When to Use Bitwise Operators
Bitwise operators are powerful, fast, and direct. They do precisely what they should do.
They're also seen by some misguided souls as an 'elite' way of writing code; a way to tell everyone that the author is an expert in all things programming. This is a common trap to fall into.
Here are my rules for when to use bitwise operators. This is by no means a finished document.
Most importantly: do you, the programmer, understand bitwise operators? If you don't fully understand what you're doing or why you're doing it, you're
writing clever code, and you're doomed to debugging hell. If you're copying someone else's code, this is doubly true. Only write what you can understand! This is a universal rule.
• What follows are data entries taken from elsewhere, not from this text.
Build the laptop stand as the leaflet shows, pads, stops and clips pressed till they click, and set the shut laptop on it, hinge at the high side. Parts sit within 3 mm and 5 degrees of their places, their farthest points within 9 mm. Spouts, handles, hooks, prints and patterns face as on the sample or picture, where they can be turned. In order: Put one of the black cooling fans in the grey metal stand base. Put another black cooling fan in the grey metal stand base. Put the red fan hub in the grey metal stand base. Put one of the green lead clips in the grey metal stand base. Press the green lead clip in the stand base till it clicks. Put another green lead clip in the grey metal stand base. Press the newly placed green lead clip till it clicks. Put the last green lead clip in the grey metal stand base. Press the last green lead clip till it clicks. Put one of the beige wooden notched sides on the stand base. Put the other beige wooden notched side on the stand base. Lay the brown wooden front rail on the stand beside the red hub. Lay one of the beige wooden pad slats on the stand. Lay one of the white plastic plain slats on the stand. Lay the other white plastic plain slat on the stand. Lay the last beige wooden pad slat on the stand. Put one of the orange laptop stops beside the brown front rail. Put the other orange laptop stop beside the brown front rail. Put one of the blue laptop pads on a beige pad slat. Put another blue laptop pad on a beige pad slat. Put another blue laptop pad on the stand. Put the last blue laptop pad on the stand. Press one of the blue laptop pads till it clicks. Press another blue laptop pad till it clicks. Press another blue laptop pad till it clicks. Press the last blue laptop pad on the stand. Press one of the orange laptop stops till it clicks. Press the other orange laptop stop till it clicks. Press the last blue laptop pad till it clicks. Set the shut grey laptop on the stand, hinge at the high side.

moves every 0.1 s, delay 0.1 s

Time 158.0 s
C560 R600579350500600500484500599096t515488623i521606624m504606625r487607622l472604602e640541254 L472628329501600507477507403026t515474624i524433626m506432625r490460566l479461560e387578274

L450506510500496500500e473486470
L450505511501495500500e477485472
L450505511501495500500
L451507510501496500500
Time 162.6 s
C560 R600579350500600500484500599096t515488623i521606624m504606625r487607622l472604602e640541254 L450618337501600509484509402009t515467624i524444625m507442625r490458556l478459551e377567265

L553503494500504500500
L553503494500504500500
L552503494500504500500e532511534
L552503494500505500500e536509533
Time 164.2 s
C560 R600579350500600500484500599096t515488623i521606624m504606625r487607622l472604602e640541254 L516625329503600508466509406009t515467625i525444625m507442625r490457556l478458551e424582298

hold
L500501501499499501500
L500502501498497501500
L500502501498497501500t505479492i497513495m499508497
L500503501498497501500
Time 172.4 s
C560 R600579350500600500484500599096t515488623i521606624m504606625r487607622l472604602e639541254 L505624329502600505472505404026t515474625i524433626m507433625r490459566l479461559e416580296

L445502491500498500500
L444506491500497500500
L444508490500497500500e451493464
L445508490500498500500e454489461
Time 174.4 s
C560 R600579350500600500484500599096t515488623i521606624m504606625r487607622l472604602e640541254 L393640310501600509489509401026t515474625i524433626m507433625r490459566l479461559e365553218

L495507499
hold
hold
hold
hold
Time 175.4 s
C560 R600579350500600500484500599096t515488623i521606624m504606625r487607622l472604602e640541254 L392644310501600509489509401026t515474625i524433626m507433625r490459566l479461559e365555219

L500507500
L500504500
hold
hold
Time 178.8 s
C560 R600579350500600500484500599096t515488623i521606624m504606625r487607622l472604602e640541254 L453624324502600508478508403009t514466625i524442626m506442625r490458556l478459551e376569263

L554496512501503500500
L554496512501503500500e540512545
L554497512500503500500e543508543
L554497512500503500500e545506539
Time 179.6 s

Next on the list: Will it make your application noticeably faster? Look at your language, and the position in the code where you want to use bitwise operators. If you're using an interpreted language, is there actually a speed improvement, or would the interpreter already perform the optimization (or perhaps be so slow it doesn't make a difference?) Next, is your code executed often? There's a lot more good that comes from a 100% speedup of an inner loop than a 100% speedup of a block of code executed once.
If you see a noticeable speedup and understand the code you're writing, please use it. Efficiency is always good. Document anything that isn't blindingly obvious. The more speedup this gets you, the more lenient you should be about using complex code - sometimes it's worth it!
Similarly, using bitwise operators may net you little to no speedup, but it may drastically reduce your code size. I see this often in the embedded world. My favorite do-everything 8-pin microcontroller has 64 bytes of RAM; 64B is not a lot of room, and I want to use every single bit of that in a useful way. In ages past, cutting several bits off a program could save the company millions of dollars by letting them use a smaller chip. Today this may still be the case in certain embedded devices (such as toys, where you might find 4-bit and smaller processors, and every penny per tube of 10,000 processors matter), and some of those toys ship in such incredible bulk that it's still cheaper to pay engineers to figure it out. However, to but it bluntly, if you have this sort of size restriction, you know more about bitwise operators than I do, and know dozens of ways to make your code smaller. You're way past this article.
If there is not a noticeable speedup, nor a large reduction in code size, bitwise operators should only be used when they're actually
clearer than other code would be. For normal arithmetic, this is rarely the case. For dealing with colors, images, video, audio, and certain math, you will use bitwise operators almost every time. You can expect to see this pop up in almost any security-related operation, such as hashing, encrypting / decrypting, and so on. You will use bitwise operators to access bits and bitranges of memory-mapped registers in the embedded world. You may want to use bitmasks with enums (or maybe magic numbers, sadly) to store the presence or absence of flags in a single flag field. You'll use them all the time with deep debugging (often in the form of hex dumps). If you're dealing with hex dumps in kernel development, what are you even doing reading an introductory article?! Anything related to assembly and computer architecture is nearly impossible without a great understanding of operations on a bit-level. Compression requires working on the bit level. Networking, both from the hardware and software sides, requires this as well (especially when coupled with compression and/or security.) Devices/peripherals and associated drivers will work on a bit level. The list really grows incredibly long, but it's still dwarfed by the day-to-day programming where you shouldn't try to be fancy by replacing a divide-by-two with an arithmetic-shift-left, lest you
wake vengeful slumbering gods.
In summary: only when you know what you're doing; and only when you get either a good speed improvement, a good code size improvement, a readability improvement, or when it's the only choice, or some combination of those. Don't be clever, and don't prematurely optimize!
Remember: Code so that the next maintainer (who happens to be a psychopath and knows your address) won't knock on your door. Or, more reasonably, code so that you don't hate yourself in two months.